These disclosures (if any) were made in writing by management
to GLB’s auditors and audit committee and a copy has
previously been made available to FNFG. As of the date hereof,
to the knowledge of GLB, its chief executive officer and chief
financial officer will be able to give the certifications
required pursuant to the rules and regulations adopted
pursuant to Section 302 of the Sarbanes-Oxley Act,
without qualification, when next due.
4.6.5. Since
June 30, 2006, (i) neither GLB nor any of its
Subsidiaries nor, to the Knowledge of GLB, any director,
officer, employee, auditor, accountant or representative of
GLB or any of its Subsidiaries has received or otherwise had
or obtained knowledge of any material complaint, allegation,
assertion or claim, whether written or oral, regarding the
accounting or auditing practices, procedures, methodologies or
methods of GLB or any of its Subsidiaries or their respective
internal accounting controls, including any material
complaint, allegation, assertion or claim that GLB or any of
its Subsidiaries has engaged in questionable accounting or
auditing practices, and (ii) no attorney representing GLB
or any of its Subsidiaries, whether or not employed by GLB or
any of its Subsidiaries, has reported evidence of a material
violation of Securities Laws, breach of fiduciary duty or
similar violation by GLB or any of its officers, directors,
employees or agents to the Board of Directors of GLB or any
committee thereof or to any director or officer of
GLB.
4.7.
Taxes.
Except
as set forth in GLB DISCLOSURE SCHEDULE 4.7(a), GLB and the
GLB Subsidiaries that are at least 80 percent owned by GLB are
members of the same affiliated group within the meaning of
Code Section 1504(a). GLB has duly filed all federal, state
and material local tax returns required to be filed by or with
respect to GLB and every GLB Subsidiary on or prior to the
Closing Date, taking into account any extensions (all such
returns, to GLB’s Knowledge, being accurate and correct
in all material respects) and has duly paid or made provisions
for the payment of all material federal, state and local taxes
which have been incurred by or are due or claimed to be due
from GLB and any GLB Subsidiary by any taxing authority or
pursuant to any written tax sharing agreement on or prior to
the Closing Date other than taxes or other charges which (i)

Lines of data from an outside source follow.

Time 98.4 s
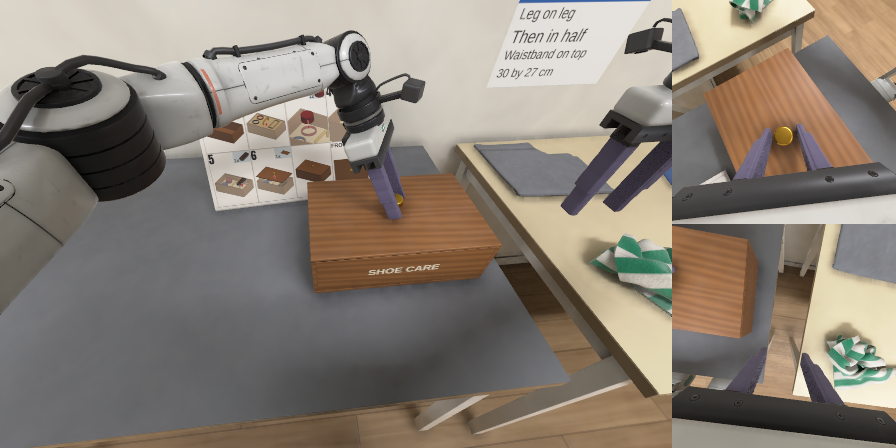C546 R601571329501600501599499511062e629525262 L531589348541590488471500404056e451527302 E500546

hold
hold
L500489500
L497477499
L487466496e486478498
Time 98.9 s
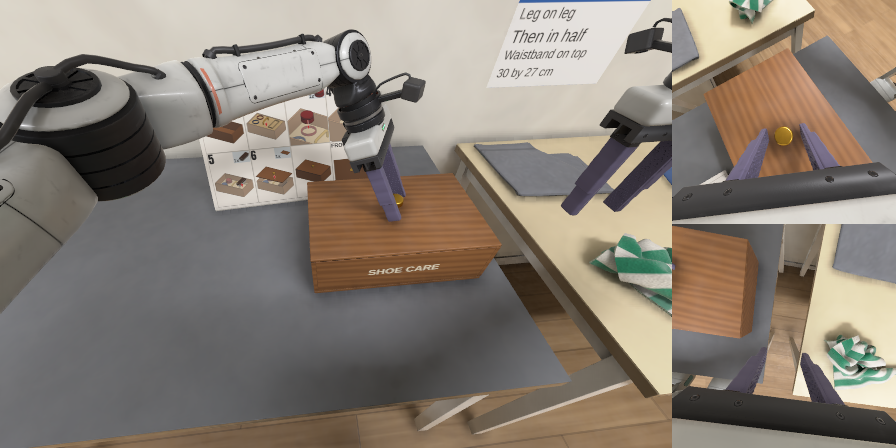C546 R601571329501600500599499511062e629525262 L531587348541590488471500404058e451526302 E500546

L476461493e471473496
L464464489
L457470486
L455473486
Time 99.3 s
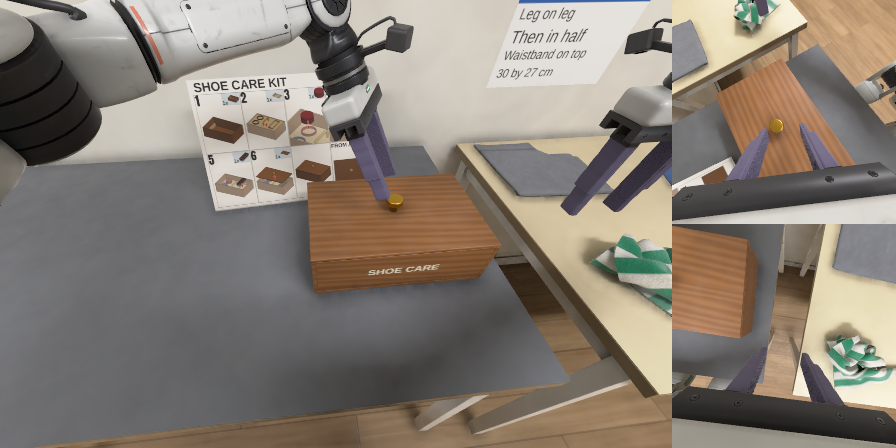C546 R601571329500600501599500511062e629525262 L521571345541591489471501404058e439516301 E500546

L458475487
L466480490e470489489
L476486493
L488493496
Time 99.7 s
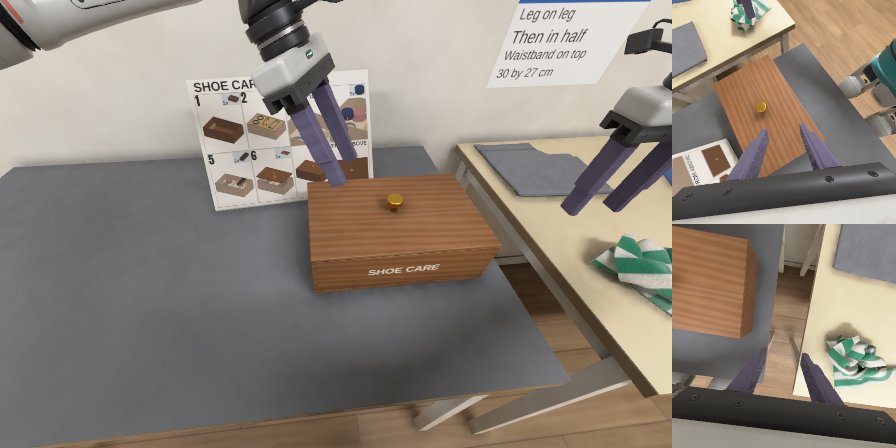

are not delinquent, (ii) are being contested in good faith, or
(iii) have not yet been fully determined. Except as
set forth in GLB DISCLOSURE SCHEDULE 4.7(b), as of the
date of this Agreement, GLB has received no written notice of,
and to GLB’s Knowledge there is no audit examination,
deficiency assessment, tax investigation or refund litigation
with respect to any taxes of GLB or any of its Subsidiaries,
and no claim has been made by any authority in a jurisdiction
where GLB or any of its Subsidiaries do not file tax returns
that GLB or any such Subsidiary is subject to taxation in that
jurisdiction. Except as set forth in GLB DISCLOSURE
SCHEDULE 4.7(c), GLB and its Subsidiaries have not
executed an extension or waiver of any statute of limitations
on the assessment or collection of any material tax due that
is currently in effect. GLB and each of its Subsidiaries has
withheld and paid all taxes required to have been withheld and
paid in connection with amounts paid or owing to any
employee,
independent
contractor, creditor, shareholder or other third party, and
GLB and each of its Subsidiaries, to GLB’s Knowledge,
has timely complied with all applicable information reporting
requirements under Part III, Subchapter A of Chapter 61 of the
Code and similar applicable state and local information
reporting requirements.
4.8.
No Material Adverse Effect.
GLB
has not suffered any Material Adverse Effect since December
31, 2006 and no event has occurred or circumstance arisen
since that date which, in the aggregate, has had or is
reasonably likely to have a Material Adverse Effect on
GLB.
4.9.
Material Contracts; Leases; Defaults.
4.9.1. Except
as set forth in GLB DISCLOSURE SCHEDULE 4.9.1, neither GLB nor
any GLB Subsidiary is a party to or subject to: (i) any
employment, consulting or severance contract or material
arrangement with any past or present officer, director or
employee of GLB or any GLB Subsidiary, except for “at
will” arrangements; (ii) any plan, material arrangement
or contract providing for bonuses, pensions, options, deferred
compensation, retirement payments, profit sharing or similar
material arrangements for or with any past or present
officers, directors or employees of GLB or any GLB Subsidiary;
(iii) any collective bargaining agreement with any labor union
relating to employees of GLB or any GLB Subsidiary; (iv) any
agreement which by its terms limits the payment of dividends
by GLB or any GLB Subsidiary; (v) any instrument evidencing or
related to material indebtedness for borrowed money whether
directly or indirectly, by way of purchase money obligation,
conditional sale, lease purchase, guaranty or otherwise, in
respect of which GLB or any GLB Subsidiary is an obligor to
any person, which instrument evidences or relates to
indebtedness other than deposits, repurchase agreements, FHLB
advances, bankers’ acceptances, and “treasury tax
and loan” accounts and transactions in “federal
funds” in each case established in the ordinary course
of business consistent with past practice, or which contains
financial covenants or other restrictions (other than those
relating to the payment of principal and interest when due)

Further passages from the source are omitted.